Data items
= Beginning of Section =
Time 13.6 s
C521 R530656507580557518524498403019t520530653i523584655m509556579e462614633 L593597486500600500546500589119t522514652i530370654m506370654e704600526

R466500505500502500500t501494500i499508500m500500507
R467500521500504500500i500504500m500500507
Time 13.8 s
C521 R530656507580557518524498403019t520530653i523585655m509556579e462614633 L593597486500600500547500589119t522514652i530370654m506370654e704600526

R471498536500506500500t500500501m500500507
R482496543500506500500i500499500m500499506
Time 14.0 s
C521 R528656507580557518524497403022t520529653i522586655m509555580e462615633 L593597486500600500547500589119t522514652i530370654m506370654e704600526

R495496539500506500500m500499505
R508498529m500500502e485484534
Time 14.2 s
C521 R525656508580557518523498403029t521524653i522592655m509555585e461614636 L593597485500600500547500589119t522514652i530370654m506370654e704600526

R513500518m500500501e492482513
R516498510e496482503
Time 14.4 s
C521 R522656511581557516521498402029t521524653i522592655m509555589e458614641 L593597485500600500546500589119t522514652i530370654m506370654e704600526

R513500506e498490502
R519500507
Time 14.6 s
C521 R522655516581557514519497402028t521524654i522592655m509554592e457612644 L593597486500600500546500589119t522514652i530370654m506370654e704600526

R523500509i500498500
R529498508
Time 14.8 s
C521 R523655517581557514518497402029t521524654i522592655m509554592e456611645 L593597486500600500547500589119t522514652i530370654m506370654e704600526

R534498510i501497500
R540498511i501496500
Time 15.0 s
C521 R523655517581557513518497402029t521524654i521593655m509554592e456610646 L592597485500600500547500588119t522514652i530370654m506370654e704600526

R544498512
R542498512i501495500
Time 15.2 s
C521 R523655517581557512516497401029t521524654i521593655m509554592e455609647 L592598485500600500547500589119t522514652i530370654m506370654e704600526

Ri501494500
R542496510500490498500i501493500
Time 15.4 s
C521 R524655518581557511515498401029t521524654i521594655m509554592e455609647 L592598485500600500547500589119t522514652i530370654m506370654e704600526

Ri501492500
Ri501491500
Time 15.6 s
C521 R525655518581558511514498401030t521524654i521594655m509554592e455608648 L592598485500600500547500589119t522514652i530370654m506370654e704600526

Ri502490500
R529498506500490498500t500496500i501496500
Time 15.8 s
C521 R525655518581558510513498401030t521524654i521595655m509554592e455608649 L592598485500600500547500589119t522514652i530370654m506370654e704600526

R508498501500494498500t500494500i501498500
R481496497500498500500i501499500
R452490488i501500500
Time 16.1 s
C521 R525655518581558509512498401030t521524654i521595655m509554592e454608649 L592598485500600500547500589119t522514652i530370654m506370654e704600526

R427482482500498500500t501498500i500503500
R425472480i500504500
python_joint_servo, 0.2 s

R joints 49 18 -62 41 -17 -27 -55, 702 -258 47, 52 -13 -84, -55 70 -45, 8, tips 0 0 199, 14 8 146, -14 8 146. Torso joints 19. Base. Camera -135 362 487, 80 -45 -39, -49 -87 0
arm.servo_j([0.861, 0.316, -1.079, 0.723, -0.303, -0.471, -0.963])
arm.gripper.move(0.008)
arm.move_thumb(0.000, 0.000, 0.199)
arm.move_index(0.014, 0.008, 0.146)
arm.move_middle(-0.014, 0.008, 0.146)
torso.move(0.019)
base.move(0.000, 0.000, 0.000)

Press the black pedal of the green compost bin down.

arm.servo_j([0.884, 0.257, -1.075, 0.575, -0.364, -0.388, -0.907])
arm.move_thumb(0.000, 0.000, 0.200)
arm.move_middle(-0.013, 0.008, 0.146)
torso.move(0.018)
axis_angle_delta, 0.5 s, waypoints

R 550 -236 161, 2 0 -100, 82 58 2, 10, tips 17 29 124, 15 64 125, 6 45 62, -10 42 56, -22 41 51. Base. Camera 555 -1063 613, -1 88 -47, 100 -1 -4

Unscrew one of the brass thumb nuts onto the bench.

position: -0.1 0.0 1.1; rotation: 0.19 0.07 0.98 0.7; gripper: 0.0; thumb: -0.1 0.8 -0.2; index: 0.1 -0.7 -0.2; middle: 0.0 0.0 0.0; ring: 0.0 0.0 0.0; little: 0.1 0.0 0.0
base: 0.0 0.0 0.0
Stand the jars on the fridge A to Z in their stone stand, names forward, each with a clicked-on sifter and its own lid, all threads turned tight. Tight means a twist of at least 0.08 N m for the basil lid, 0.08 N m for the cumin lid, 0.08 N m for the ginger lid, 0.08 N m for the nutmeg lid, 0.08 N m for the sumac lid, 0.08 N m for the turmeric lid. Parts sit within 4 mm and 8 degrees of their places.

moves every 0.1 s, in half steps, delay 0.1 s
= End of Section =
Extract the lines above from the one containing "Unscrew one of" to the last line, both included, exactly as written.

Unscrew one of the brass thumb nuts onto the bench.

position: -0.1 0.0 1.1; rotation: 0.19 0.07 0.98 0.7; gripper: 0.0; thumb: -0.1 0.8 -0.2; index: 0.1 -0.7 -0.2; middle: 0.0 0.0 0.0; ring: 0.0 0.0 0.0; little: 0.1 0.0 0.0
base: 0.0 0.0 0.0
Stand the jars on the fridge A to Z in their stone stand, names forward, each with a clicked-on sifter and its own lid, all threads turned tight. Tight means a twist of at least 0.08 N m for the basil lid, 0.08 N m for the cumin lid, 0.08 N m for the ginger lid, 0.08 N m for the nutmeg lid, 0.08 N m for the sumac lid, 0.08 N m for the turmeric lid. Parts sit within 4 mm and 8 degrees of their places.

moves every 0.1 s, in half steps, delay 0.1 s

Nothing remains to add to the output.